Sociologist Emilio Parrado discusses the demographic relationship between fertility and immigration.

Wednesday, October 29, 2014

By Blake Cole

This past August, Professor of Sociology Emilio Parrado was part of a team awarded a $500,000 grant from the National Institutes of Health and the National Institute of Child Health and Human Development to study the interaction between immigration and fertility. Using existing population data and new analytics methods, Parrado, also the department chair, seeks to refine the way U.S. policy is informed. We sat down with him to discuss the complex dynamics involved in charting the make-up of a population.

Blake Cole: How do you hope to improve on modern demography methodologies?

Emilio Parrado: It’s about strengthening the connections between demographic processes. Demography is founded on three tenets: fertility, mortality, and migration. Migration has always been kind of tacked on, not systematically integrated with the other tools. And it has always been the case that all these processes are treated as separate, meaning under this model that what happens with fertility doesn’t affect mortality and doesn’t affect migration. This is a problem because, more and more, developed societies are affected by international migration, so we don’t have good models to really assess how migration affects the population of receiving societies in terms of fertility.

BC: How are fertility and migration related?

EP: We always thought that fertility rates and migration rates were independent, so even if migration changed, fertility rates were going to stay the same. But that’s not what we’re finding. When migration is reduced, fertility rates in the U.S. go down. When migration is increased, fertility rates go up. This is crucial for formulating better projections of the U.S. population. It’s also important for understanding the fertility behavior of groups that have a significant number of immigrants. Applying methods that have been developed for populations that don’t have many immigrants produces distorted numbers which can fuel stereotypes. 

BC: What is the cause for these misrepresentations?

EP: When we’re talking about shaping policy, we want information about the here and now. People don’t realize that simple questions about how many children women have are actually very difficult to answer, because you only know how many children women have once they stop having children—typically around age 45. So estimates of current fertility levels among women of reproductive age get computed through sophisticated demographic methods. Most of the time the models work.
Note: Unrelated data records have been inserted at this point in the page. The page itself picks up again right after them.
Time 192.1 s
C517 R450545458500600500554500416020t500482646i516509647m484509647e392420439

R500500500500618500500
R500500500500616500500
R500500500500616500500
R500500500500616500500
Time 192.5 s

But when you encounter a phenomenon like a baby boom the estimates start to diverge from reality.

It’s even worse for immigrants. Immigrants tend to split their lives between sending countries and receiving countries. So take the question: How many children do immigrant women have? You can look at it in two different ways. There’s the perspective of how many kids will the woman have over her life—but that doesn’t really reflect what is important. The crucial question is how many children has she had in this country, because the people born in the U.S. are the ones that impact U.S. fertility. More importantly for our project, our current methods of estimating how many children women are having are thrown off when the timing of childbearing changes. I argue that because migration affects women’s birth timing, these methods tend to exaggerate immigrant women’s fertility. 
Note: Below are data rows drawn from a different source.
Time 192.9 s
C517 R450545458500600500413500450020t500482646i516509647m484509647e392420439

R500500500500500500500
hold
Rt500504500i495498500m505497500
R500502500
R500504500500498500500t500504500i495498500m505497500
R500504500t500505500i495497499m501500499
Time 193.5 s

BC: What are the potential consequences if these disconnects are not repaired?

EP: The biggest potential consequence is simply bad population projections. One of the most important questions every society faces is: How many new residents does a country need to maintain positive population growth? If we over-estimate immigrant fertility, it throws off our estimates of the number of schools needed, the size of the labor force, the solvency of Social Security, and so on. It is critical to devise demographic methods that accurately reflect the interplay between migration and fertility, in order to better assess the future size and age structure of the U.S. population.
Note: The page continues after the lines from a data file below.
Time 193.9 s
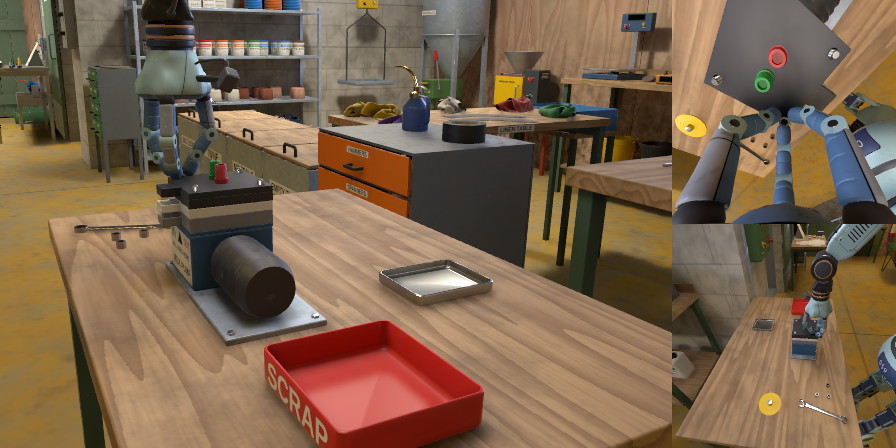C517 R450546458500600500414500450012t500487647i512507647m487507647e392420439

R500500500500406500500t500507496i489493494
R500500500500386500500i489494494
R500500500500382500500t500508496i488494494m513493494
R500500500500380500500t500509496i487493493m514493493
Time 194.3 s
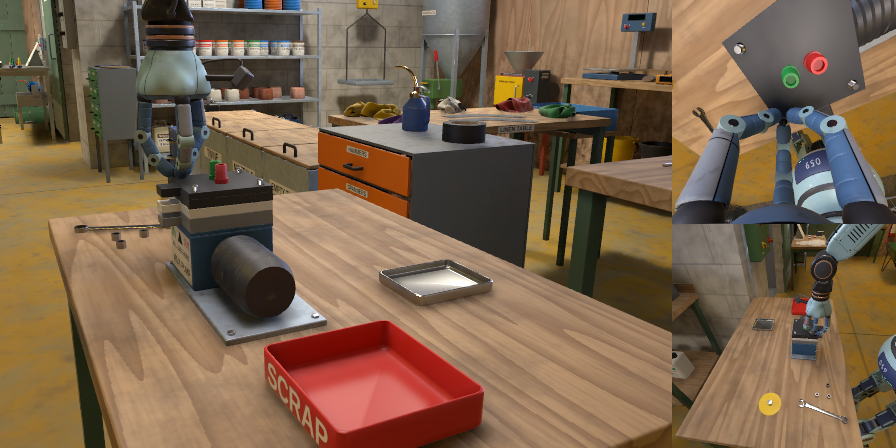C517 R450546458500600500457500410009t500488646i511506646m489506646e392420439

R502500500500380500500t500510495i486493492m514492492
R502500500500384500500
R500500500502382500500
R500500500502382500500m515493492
The scenario I’m describing affects all groups. It also presents a more nuanced understanding of immigrants’ contribution to the U.S. population. When Asians have children in the U.S., the child is more likely to have an immigrant parent than a U.S.-born parent. The same goes for Hispanics, Europeans, Canadians—it’s an immigrant thing. The domination of the race and ethnic perspective is an obstacle because behaviors that really come from a collective immigrant population acquire an ethnic or racial twist. With this grant we want to find new ways to bridge these gaps in methodology, and I think new research on these connections has the potential to impact the way we shape policy. It is especially important for the discussions surrounding immigration. Other things equal, a reduction in the number of immigrants that we receive, like the reduction we observed after the financial crisis, is also going to reduce our fertility rates, further contributing to population aging.